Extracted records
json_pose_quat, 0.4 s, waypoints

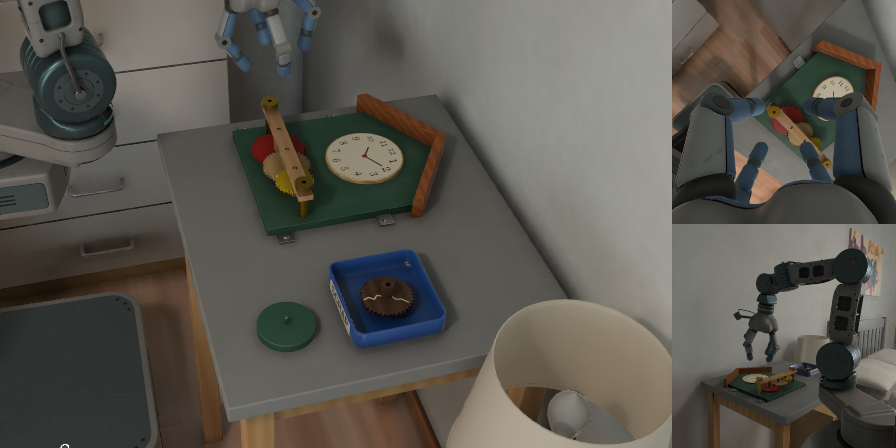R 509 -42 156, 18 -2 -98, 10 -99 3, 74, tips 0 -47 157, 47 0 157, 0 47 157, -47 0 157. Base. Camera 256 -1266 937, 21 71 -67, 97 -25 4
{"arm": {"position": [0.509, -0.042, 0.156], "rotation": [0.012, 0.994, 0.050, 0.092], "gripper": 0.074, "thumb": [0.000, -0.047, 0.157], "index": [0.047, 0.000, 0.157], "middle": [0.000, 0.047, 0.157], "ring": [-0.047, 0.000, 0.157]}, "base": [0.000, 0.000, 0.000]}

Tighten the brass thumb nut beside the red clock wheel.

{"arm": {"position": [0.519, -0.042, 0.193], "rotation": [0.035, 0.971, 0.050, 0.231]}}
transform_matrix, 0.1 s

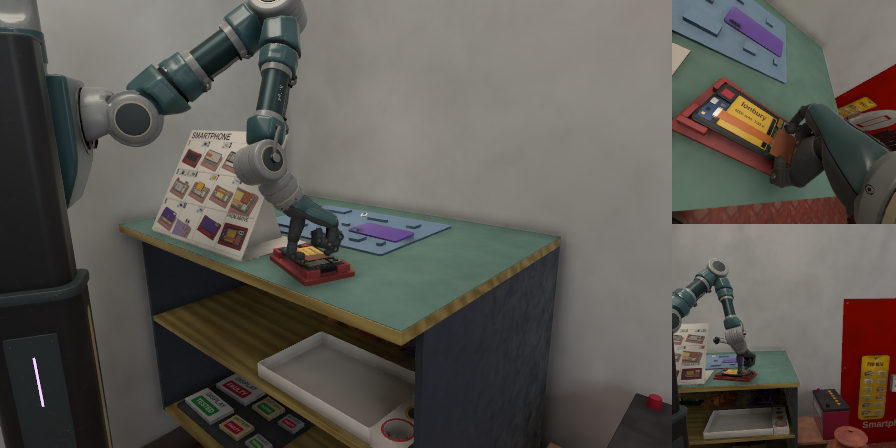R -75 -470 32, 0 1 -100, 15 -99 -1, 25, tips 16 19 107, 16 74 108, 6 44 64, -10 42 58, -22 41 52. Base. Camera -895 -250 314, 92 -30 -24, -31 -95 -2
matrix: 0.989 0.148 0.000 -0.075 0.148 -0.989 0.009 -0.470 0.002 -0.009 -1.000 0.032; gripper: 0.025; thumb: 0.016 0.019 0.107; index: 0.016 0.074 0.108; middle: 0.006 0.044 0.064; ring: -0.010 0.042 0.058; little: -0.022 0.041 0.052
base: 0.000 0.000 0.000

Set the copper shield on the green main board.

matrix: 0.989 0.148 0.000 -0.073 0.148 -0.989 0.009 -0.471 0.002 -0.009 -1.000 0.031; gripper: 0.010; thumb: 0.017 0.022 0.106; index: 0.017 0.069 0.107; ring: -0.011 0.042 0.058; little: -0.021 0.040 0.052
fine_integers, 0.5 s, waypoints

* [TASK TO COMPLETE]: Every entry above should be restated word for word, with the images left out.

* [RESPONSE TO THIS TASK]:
json_pose_quat, 0.4 s, waypoints

R 509 -42 156, 18 -2 -98, 10 -99 3, 74, tips 0 -47 157, 47 0 157, 0 47 157, -47 0 157. Base. Camera 256 -1266 937, 21 71 -67, 97 -25 4
{"arm": {"position": [0.509, -0.042, 0.156], "rotation": [0.012, 0.994, 0.050, 0.092], "gripper": 0.074, "thumb": [0.000, -0.047, 0.157], "index": [0.047, 0.000, 0.157], "middle": [0.000, 0.047, 0.157], "ring": [-0.047, 0.000, 0.157]}, "base": [0.000, 0.000, 0.000]}

Tighten the brass thumb nut beside the red clock wheel.

{"arm": {"position": [0.519, -0.042, 0.193], "rotation": [0.035, 0.971, 0.050, 0.231]}}
transform_matrix, 0.1 s

R -75 -470 32, 0 1 -100, 15 -99 -1, 25, tips 16 19 107, 16 74 108, 6 44 64, -10 42 58, -22 41 52. Base. Camera -895 -250 314, 92 -30 -24, -31 -95 -2
matrix: 0.989 0.148 0.000 -0.075 0.148 -0.989 0.009 -0.470 0.002 -0.009 -1.000 0.032; gripper: 0.025; thumb: 0.016 0.019 0.107; index: 0.016 0.074 0.108; middle: 0.006 0.044 0.064; ring: -0.010 0.042 0.058; little: -0.022 0.041 0.052
base: 0.000 0.000 0.000

Set the copper shield on the green main board.

matrix: 0.989 0.148 0.000 -0.073 0.148 -0.989 0.009 -0.471 0.002 -0.009 -1.000 0.031; gripper: 0.010; thumb: 0.017 0.022 0.106; index: 0.017 0.069 0.107; ring: -0.011 0.042 0.058; little: -0.021 0.040 0.052
fine_integers, 0.5 s, waypoints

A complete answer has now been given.